2.6 Cell Migration Assay
The transfected OC cells were plated into the upper chamber (8-µm) with a density of 5×104 (Corning, USA). The lower chamber was supplemented with DEME medium containing 10% FBS. Subsequently, after 48 hours of migration, penetrating cells were fixed in 4% paraformaldehyde for 30 min and stained with 0.1% crystal violet (Beyotime Biotechnology) for 10 min. For each sample, five or six fields were randomly selected to calculate the number of migrating cells under an inverted microscope with 100× magnification.
2.7 Western blotting
In general, CaSki and MS751 cells were lysed using RIPA buffer (Beyotime Biotechnology) containing 1🞩 protease inhibitor cocktail (PIC; Sigma, USA) for 30 mins. A BCA Assay Kit (Beyotime Biotechnology) was utilized to determine the protein concentration following the manufacturer’s recommendations. Next, the protein samples were prepared by mixing with protein loading buffer (Beyotime Biotechnology). Afterward, the protein was electrophoresed using a SDS-PAGE gel and subsequently transferred to the polyvinylidene difluoride (PVDF) membranes (Millipore, USA). After 1h of incubation with 5% fat-free milk, these membranes were incubated with specific primary antibodies overnight at 4°C. After 12 hours, after 3 times of washing, above membranes were co-incubated with the secondary antibodies for 1 hour at room temperature (RT). The final signals were visualized using an ECL Western blot kit (Thermo Fisher Scientific, USA). GAPDH was applied as controls. The primary and secondary antibodies used were listed as following: GAPDH (2118, Cell Signaling, 1:5000), E-Cadherin (3159, Cell Signaling, 1:1000), N-Cadherin (4061, Cell Signaling, 1:1000), Vimentin (ab188499, abcam, 1:10000), IGF2BP2 (ab128175, abcam, 1:1000), anti-rabbit IgG H&L (HRP) (1:5000, 7074, Cell Signaling).
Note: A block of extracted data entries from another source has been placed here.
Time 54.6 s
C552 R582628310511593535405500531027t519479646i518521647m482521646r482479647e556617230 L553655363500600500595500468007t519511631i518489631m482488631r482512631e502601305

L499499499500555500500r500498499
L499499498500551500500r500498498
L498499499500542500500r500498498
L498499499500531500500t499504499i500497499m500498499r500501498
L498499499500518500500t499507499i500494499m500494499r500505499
2.8 RNA-Immunoprecipitation (RIP)
Immunoprecipitation assays of m6A and IG2BP2 were conducted using a Magna RIP RNA-Binding Protein Immunoprecipitation Kit (Millipore, USA) according to the manufacturer’s recommendations. In general, CaSki and MS751 cells were lysed and collected. Afterward, magnetic beads that were previously coated with 5µg of anti-m6A and anti-IGF2BP2 primary antibodies were incubated with the supernatants overnight at 4°C. Next, the RNA-protein complexes were washed for 6 times. Finally, the immunoprecipitated RNAs were extracted and the relative expression of B3GNT6 was determined using real-time PCR.
2.9 Target predication
The miRDB database (http://mirdb.org/) was used to predict the targets of circRNF121 and microRNA-153.
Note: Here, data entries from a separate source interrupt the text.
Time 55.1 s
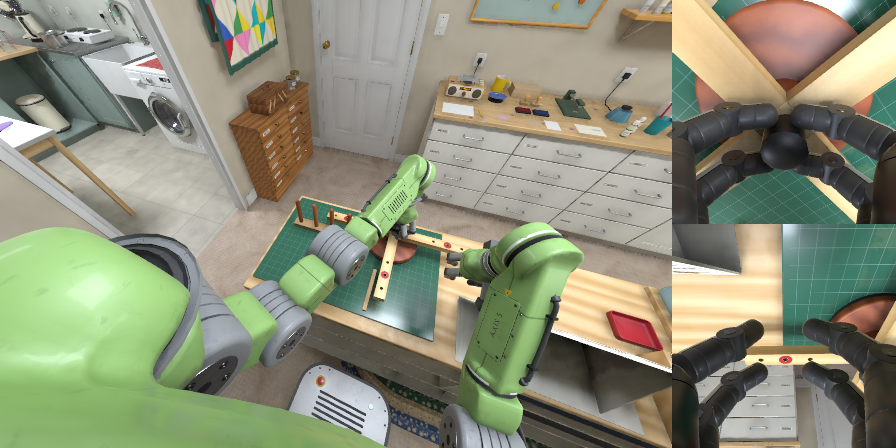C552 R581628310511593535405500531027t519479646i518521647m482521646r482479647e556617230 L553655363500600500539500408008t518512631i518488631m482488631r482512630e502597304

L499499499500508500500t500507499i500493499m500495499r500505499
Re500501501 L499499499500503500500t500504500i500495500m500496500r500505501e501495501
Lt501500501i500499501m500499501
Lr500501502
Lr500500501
2.10 Dual luciferase reporter assay
The fragments of wild-type or mutant circRNF121 (or IGF2BP2) containing the binding site were generated through chemical synthesis. Afterward, the obtained fragments were inserted into pGL3-Control Vector (Promega, Madison). Lipofectamine 2000 was used to co-transfect the obtained luciferase reporter vectors with miR-153 negative control or miR-153 mimics into CaSki and MS751 cells. After 48 hours of transfection, the activities of firefly luciferase and Renilla luciferase were determined using a Dual-Luciferase Reporter Assay system (Promega). And the firefly luciferase activity was normalized to the Renilla luciferase activity.
2.11 Animal experiment
All animal experiments were conducted following the guidelines of our Animal Care and Use Committee. a total of 12 BALB/c-nu/nu mice (male, 4–5 weeks old) were randomly assigned into 2 subgroups. Then, the mice were subcutaneously injected with stably knockdown CaSki cells or the matched controls. After 28 days, the tumors were excised.
2.12 Statistical analysis
All experimental data was analyzed using GraphPad Prism 7.0 software and presented as
mean ± standard deviation (SD). Standard t-test was used to compare the differences between two different groups. Kaplan-Meier was introduced to evaluate the prognosis of patients. *P < 0.05, **P < 0.01, *** P < 0.001.